Oil was anchored near $33 a barrel as an escalating war of words between the US and China added to caution over the prospects for a global recovery in demand.
China warned on Sunday that some in the US were pushing the countries toward a new Cold War, stoking concerns that deteriorating relations between Beijing and Washington could complicate the market’s recovery from a historic demand crash. Futures edged higher in New York after falling earlier, with trading volumes thin due to holidays in the US, UK and Singapore.
However, there are signs the oil market is positioning itself for a recovery. US shale drillers have cut the number of active rigs to the lowest since 2009, trimming output further. This comes as OPEC+ slashes output by almost 10 million barrels a day in an effort to reduce a glut.
Oil has surged about 75 percent this month as pockets of demand return in China and India after the easing of lockdown restrictions, and as US crude inventories start to decline. But, the recovery is expected to be long and uncertain, with the risk of a second wave of infections possibly complicating a rebound.
“The heightening of tensions between the US and China will continue to sully the landscape,” said Stephen Innes, chief market strategist at AxiCorp Ltd. Still, the overall impact may be limited if there’s no “combative retaliation” from Beijing, he said.
The US should give up its “wishful thinking” of changing China, Foreign Minister Wang Yi said during his annual news briefing on the sidelines of National People’s Congress meetings in Beijing.

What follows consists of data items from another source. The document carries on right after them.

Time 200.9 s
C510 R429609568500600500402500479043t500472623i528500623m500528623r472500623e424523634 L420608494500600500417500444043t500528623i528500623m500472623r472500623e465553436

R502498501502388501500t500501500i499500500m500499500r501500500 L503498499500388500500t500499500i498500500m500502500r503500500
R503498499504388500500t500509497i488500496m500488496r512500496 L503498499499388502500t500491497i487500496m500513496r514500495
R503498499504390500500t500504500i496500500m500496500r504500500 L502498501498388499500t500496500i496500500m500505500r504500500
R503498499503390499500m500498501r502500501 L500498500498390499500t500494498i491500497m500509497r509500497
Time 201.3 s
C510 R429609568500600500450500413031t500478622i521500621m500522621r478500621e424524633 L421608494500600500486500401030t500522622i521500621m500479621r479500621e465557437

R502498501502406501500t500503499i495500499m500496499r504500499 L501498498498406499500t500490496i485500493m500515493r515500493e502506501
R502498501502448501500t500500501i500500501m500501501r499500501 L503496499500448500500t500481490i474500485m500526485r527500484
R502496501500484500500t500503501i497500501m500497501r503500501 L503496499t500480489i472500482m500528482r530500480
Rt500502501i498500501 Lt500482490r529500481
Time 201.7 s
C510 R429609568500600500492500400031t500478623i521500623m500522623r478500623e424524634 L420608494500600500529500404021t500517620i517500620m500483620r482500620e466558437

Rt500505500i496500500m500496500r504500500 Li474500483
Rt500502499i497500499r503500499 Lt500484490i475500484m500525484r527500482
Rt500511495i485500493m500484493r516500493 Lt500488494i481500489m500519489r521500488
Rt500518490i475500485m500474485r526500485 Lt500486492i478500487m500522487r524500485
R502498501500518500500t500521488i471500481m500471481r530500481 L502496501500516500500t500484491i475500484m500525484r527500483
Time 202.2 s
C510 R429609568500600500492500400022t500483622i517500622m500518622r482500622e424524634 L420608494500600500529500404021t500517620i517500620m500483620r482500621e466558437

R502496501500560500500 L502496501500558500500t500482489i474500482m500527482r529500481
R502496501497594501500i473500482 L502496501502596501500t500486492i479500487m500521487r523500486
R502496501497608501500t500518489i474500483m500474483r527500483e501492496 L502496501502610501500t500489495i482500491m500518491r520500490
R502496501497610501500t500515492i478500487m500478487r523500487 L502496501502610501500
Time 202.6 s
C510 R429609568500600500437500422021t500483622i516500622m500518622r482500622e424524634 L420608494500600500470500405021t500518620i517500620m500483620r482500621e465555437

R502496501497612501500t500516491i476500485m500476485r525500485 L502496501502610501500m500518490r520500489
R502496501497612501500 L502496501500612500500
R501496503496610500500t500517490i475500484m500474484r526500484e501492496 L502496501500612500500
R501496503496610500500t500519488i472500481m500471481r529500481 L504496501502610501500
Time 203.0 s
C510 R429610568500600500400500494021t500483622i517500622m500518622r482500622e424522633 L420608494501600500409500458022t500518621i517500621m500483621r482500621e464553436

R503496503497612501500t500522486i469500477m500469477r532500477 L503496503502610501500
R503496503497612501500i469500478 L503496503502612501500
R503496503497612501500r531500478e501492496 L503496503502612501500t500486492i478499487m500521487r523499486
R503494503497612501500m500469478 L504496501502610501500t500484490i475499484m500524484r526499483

He also warned America not to cross China’s “red line” on Taiwan.
American drillers cut the number of oil rigs at work by 21 to 237 last week, reducing the count for a 10th week, according to Baker Hughes data Friday.
While fuel consumption climbs in some nations with the easing of lockdown restrictions, the cheapest US gasoline in nearly two decades won’t be enough to entice nervous Americans to hit the road for Memorial Day weekend. The uncertainty around travel is so great due to the virus that American Automobile Association is not releasing a forecast for the first time in 20 years.
Big oil annual general meetings in the US and Europe this week should shed light on how heavily producers have been hit by lockdowns, with Total SA, BP Plc, Exxon Mobil Corp. and Chevron Corp. among those fronting shareholders. Meanwhile, Russian President Vladimir Putin has given his government until June 15 to come up with a plan to support the country’s oil industry.